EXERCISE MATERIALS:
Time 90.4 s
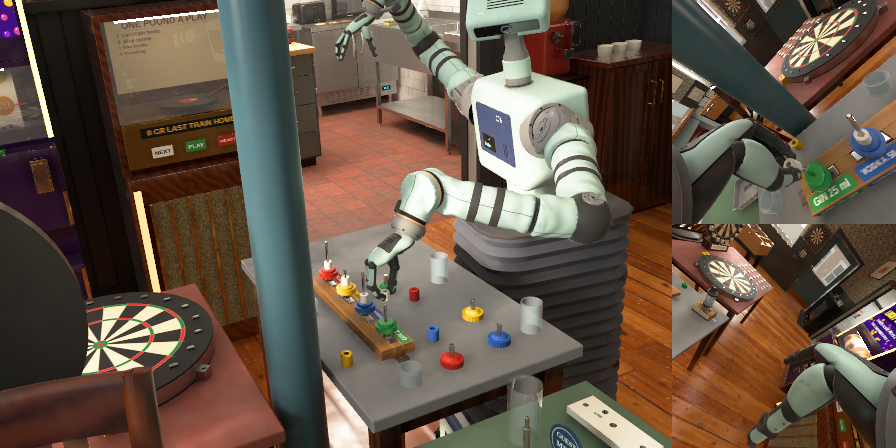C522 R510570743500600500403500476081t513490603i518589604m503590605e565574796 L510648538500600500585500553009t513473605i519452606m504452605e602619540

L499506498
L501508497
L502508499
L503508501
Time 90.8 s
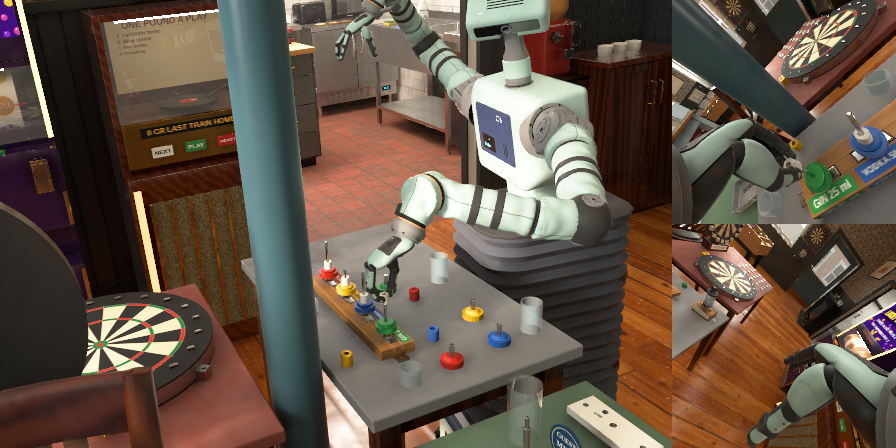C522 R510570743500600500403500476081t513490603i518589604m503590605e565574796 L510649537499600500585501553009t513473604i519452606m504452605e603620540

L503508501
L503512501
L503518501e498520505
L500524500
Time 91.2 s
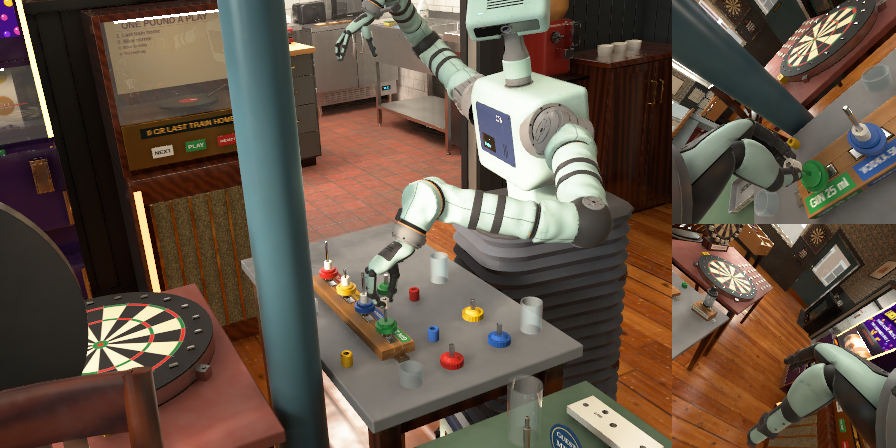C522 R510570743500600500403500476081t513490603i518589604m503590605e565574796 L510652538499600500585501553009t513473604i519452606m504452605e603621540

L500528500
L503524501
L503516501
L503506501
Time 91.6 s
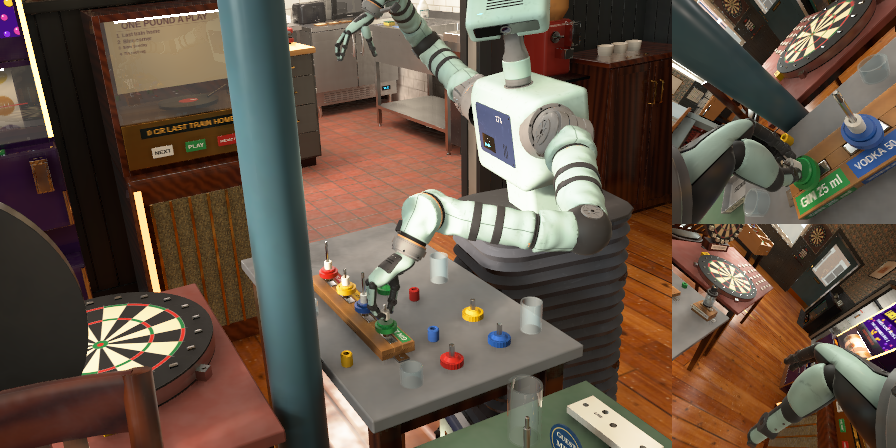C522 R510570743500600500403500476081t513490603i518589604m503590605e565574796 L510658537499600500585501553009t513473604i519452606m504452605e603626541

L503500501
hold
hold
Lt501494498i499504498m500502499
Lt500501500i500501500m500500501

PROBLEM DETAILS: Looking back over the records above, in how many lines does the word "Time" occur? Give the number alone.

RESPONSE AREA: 4